For instance, nobody disagrees that France is a democratic country. Yet before arriving at the present “majority two-ballot system” that is much admired in Italy, the French changed the rules of the game four times in half a century. The aim was either to promote stability or give a helping hand to a flailing party in power or, more recently, to oust out Jean Marie Le Pen’s National Front party considered unconstitutional by his opponents despite being voted by 12-15% of the electorate. To understand the potential hazards of changing the electoral rules, we don’t need to look far. Ever since the referendum proposed by Segni which resulted in Italy abandoning the system of proportional representation set up at the birth of the republic in favour of a mixed system - 75% majority and 25% proportional for the House of Deputies with a further variation for the Senate -we haven’t stopped arguing for a minute and we have been inundated with proposed reforms of every conceivable kind. For two or three years, there were endless debates on the relative merits of a pure majority system (UK model), a majority two-ballot system (French model), a proportional system with a minimum threshold (German or Spanish models), Chancellorship, and so on... Not surprisingly, each party fought not for the best overall system (which does not exist) but for the system that was expected to give the best chance of success in the next elections.

The problem is that the effectiveness of an electoral system may vary with circumstances, especially in a system such as ours that is yet to settle down. At the end of the day, the Centre-Left coalition campaigned for and attempted to approve a certain reform against Italian tradition and with the sole votes of the majority because, after signing an agreement with the Lega Nord, the Casa delle Libertà coalition realised that the infamous “Mattarellum” proposal would guarantee them the best results. If we look further afield to the European Union and future common home, we see that the Fifteen have fifteen different electoral systems. Four Members (Belgium, Finland, Luxembourg and Portugal) have opted for pure proportional representation (with various variations on the theme). One Member (Ireland) has a highly complex proportional system with transferable votes. Five Members (Spain, Austria, Denmark, Greece and Holland) have a proportional system with a minimum threshold, though each system has been given a particular slant to meet individual objectives.

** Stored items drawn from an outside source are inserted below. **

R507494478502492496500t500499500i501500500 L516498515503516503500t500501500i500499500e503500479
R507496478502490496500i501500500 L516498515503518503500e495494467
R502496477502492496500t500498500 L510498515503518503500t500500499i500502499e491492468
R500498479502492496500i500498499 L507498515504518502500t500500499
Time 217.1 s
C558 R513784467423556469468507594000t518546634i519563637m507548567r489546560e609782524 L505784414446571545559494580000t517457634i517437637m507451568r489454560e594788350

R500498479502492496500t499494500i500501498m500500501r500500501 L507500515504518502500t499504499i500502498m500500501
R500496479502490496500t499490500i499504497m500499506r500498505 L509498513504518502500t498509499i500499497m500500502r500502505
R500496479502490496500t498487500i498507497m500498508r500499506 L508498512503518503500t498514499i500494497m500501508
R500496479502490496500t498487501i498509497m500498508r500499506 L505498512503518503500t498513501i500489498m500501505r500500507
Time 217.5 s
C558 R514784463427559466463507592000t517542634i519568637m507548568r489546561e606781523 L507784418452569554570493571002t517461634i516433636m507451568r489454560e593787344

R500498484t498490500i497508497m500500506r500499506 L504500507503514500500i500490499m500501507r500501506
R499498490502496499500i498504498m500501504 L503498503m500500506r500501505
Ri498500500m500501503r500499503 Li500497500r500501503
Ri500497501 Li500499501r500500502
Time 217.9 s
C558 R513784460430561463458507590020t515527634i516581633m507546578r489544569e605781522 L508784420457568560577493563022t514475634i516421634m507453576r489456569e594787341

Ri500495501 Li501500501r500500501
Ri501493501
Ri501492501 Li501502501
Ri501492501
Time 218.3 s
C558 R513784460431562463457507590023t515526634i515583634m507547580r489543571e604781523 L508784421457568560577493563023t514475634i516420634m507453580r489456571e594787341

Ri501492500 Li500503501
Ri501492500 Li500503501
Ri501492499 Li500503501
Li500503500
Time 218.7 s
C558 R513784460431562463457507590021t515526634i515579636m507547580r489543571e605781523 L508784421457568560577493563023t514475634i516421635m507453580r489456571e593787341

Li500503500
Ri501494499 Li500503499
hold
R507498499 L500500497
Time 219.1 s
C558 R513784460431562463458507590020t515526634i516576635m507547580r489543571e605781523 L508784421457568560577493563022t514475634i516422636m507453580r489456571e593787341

One Member (Germany) has adopted a highly scientific mixed proportional system that is unique the world over and an authentic brainteaser.

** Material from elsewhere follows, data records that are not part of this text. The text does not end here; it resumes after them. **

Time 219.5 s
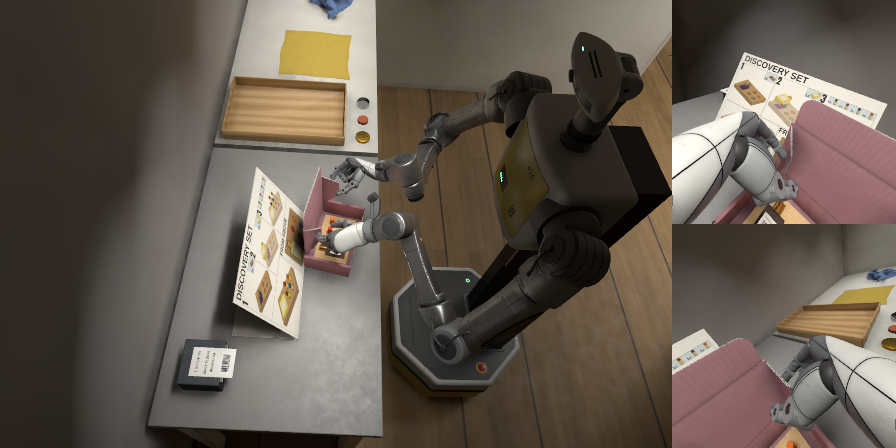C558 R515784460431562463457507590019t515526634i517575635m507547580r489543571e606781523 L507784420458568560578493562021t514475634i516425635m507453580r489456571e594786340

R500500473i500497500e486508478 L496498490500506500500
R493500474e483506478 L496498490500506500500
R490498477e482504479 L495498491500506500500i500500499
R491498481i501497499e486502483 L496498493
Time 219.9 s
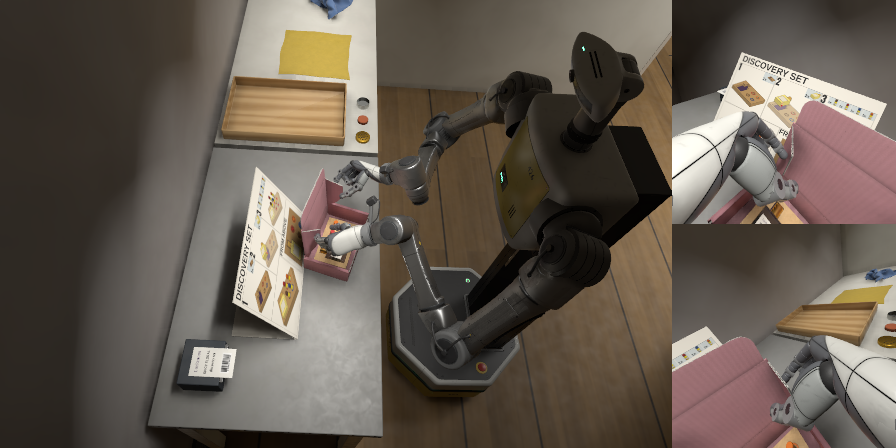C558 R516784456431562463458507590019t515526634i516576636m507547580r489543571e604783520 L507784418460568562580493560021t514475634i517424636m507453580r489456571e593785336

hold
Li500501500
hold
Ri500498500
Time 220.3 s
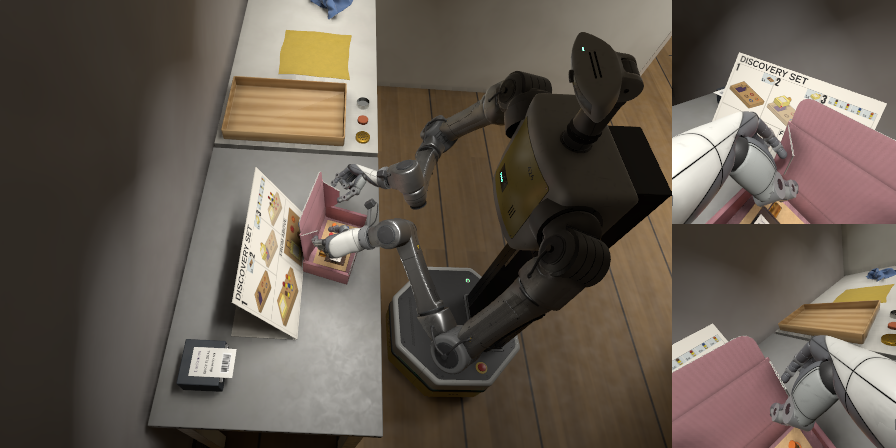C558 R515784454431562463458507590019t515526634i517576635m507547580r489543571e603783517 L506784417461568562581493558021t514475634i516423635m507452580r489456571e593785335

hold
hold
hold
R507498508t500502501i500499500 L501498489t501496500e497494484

If we move on to the three Members that have adopted a majority system of some kind, we see that only the British system can be summed up in a nutshell. The 659 candidates of the 659 constituencies who obtained the greatest number of votes are eligible for the House of Commons. Given that in France (as here in Italy), political parties abound, the French have adopted a two-ballot system where an absolute majority is required in the first round. Candidates who achieve over 12.5% of votes are eligible to stand in the second round where a simple majority is sufficient. Supporters of this system maintain that whilst it enables all parties to take part in the first round without distorting the final outcome, it promotes pacts between “similar” parties in the second round so simplifying the parliamentary process.

In actual fact, it also favours a market of “stray cows”, but since it also guarantees a high degree of governability, it is worth taking into consideration. As far as the Italian system is concerned, it must be said that the current mix of majority and proportional votes is an entirely Italian invention that cannot be found anywhere else in the world.

This does not necessarily make it wrong. It simply means that the balance of power in Italy cannot be found elsewhere.

Which system gives voters the best idea of which government their votes will go to and who that government will be lead by? Generally speaking, the answer should be the “majority system” (at least until the deputies change sides), but we cannot ignore the German exception to this rule. All in all, there is something for everyone. Many apologies to the United States which, despite the chaos, gave us all a lesson on democracy that not everyone would have been capable of.